While using clickhouse as a OLAP database, at times, we spend lot of time in going through the official documentation to find the right function that suite our needs. We may have something in mind but translating that to how it’s done in Clickhouse may be time consuming.

Here we will try to capture some useful SQL snippets:

WITH statement & usage of Scalar

WITH (
SELECT arrayStringConcat(groupArray(host_name), ',') FROM system.clusters
WHERE cluster = 'cluster_name'
GROUP BY cluster
) as host_names
SELECT host_names
  • The above query showcases, WITH statement
  • It also uses Scalar value ( host_names in above case )
  • They WITH first part is the query and the second part is the variable name.

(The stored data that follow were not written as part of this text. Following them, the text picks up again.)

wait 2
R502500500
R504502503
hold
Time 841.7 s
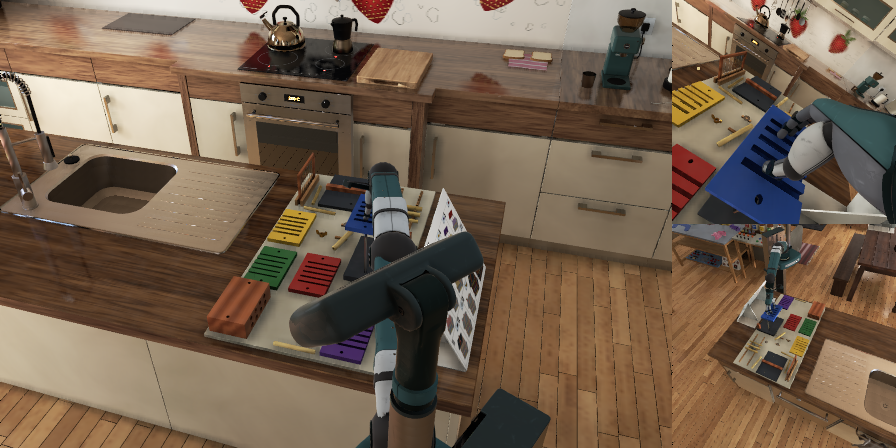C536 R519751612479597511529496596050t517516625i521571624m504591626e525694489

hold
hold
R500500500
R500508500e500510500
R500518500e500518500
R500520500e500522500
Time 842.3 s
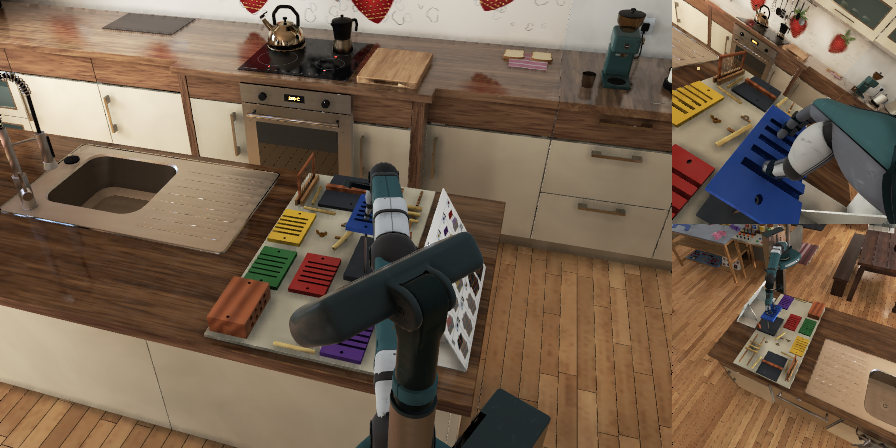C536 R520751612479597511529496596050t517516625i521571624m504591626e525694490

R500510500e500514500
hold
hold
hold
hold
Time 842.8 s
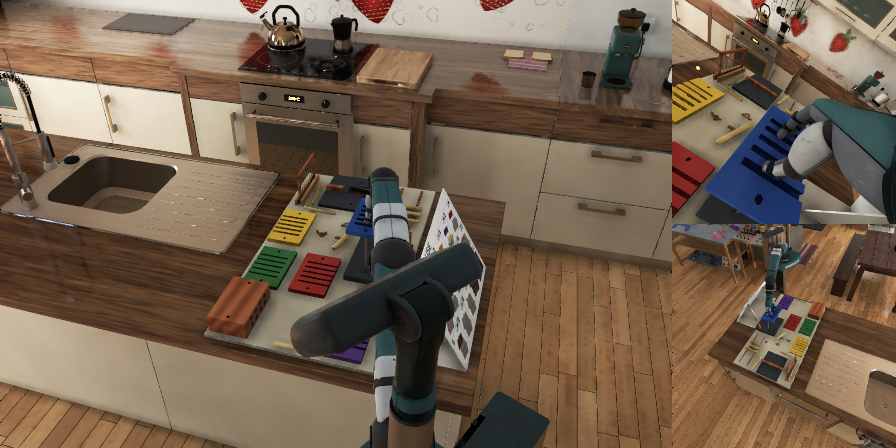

The other way won’t work

Database size | Table size | Finding large tables

-- Total data size
select
sum(rows) as rows,
formatReadableSize(sum(bytes)) as disk_size,
formatReadableSize(sum(primary_key_bytes_in_memory)) as primary_keys_size,
any(engine) as engine,
sum(bytes) as bytes_size,
sum(primary_key_bytes_in_memory) as primary_key_bytes_in_memory_sum
from system.parts
where active
group by database
-- View top 10 tables by size
select parts.*,
columns.compressed_size,
columns.uncompressed_size,
columns.compression_ratio,
columns.compression_percentage
from (
select table,
formatReadableSize(sum(data_uncompressed_bytes)) AS uncompressed_size,
formatReadableSize(sum(data_compressed_bytes)) AS compressed_size,
round(sum(data_compressed_bytes) / sum(data_uncompressed_bytes), 3) AS compression_ratio,
round((100 - (sum(data_compressed_bytes) * 100) / sum(data_uncompressed_bytes)), 3) AS compression_percentage

from system.columns
group by table
) columns
right join (
select table,
sum(rows) as rows,
max(modification_time) as latest_modification,
formatReadableSize(sum(bytes)) as disk_size,
formatReadableSize(sum(primary_key_bytes_in_memory)) as primary_keys_size,
any(engine) as engine,
sum(bytes) as bytes_size,
sum(primary_key_bytes_in_memory) as primary_key_bytes_in_memory_sum
from system.parts
where active
group by database, table
) parts on columns.table = parts.table
order by parts.primary_key_bytes_in_memory_sum desc
LIMIT 10
;

Export and import table to AWS S3 in parquet format

-- export as parquet
INSERT INTO FUNCTION
s3(
'https://bucket-name.s3.amazonaws.com/clickhouse_backup/backup-2023_09_02_students.parquet',
'Parquet'
)
SELECT * FROM students;

-- assumes students table already exists in destination
INSERT INTO students
SELECT * FROM
s3(
'https://bucket-name.s3.amazonaws.com/clickhouse_backup/backup-2023_09_02_students_parquet',
'Parquet'
);

Backup and restore schema alone

-- backup in async mode
BACKUP DATABASE default
ON CLUSTER 'my-cluster'
TO S3(
'https://bucket-name.s3.amazonaws.com/clickhouse_backup/backup-2023_09_02'
)
SETTINGS structure_only=true ASYNC;

-- status of async
-- replace id with the one from above
-- It may take a while based on number of tables
-- If things goes wrong, error would appear in table
SELECT
*
FROM system.backups
where id='2ab09f62-7797-41a0-b310-60f8af9f55ee'
FORMAT Vertical;

SET connect_timeout=3600;
RESTORE DATABASE default
ON CLUSTER 'my-cluster'
FROM S3(
'https://bucket-name.s3.amazonaws.com/clickhouse_backup/backup-2023_09_02'
) ASYNC;

-- status of async
-- replace id with the one from above
-- It may take a while based on number of tables
-- If things goes wrong, error would appear in table
SELECT
*
FROM system.backups
where id='2ab09f62-7797-41a0-b310-60f8af9f55ee'
FORMAT Vertical;

Details of table in a cluster

-- View all copies of this table what is persisted in all clickhouse nodes for this table
SELECT
hostname() AS h,
*
FROM
remote(
'chi-xxxx-xxxx-{0,1,2}-{0,1,2}',
db_name,
students_local
);


-- row count in different pods
SELECT
hostname() AS h,
count() AS c
FROM
remote(
'chi-xxxx-xxxx-{0,1,2}-{0,1,2}',
db_name,
students_local
);

Generator based streaming results

There are different language drivers for clickhouse. The technique mentioned here uses python’s clickhouse-driver. However the concept should be applicable in other language drivers as well.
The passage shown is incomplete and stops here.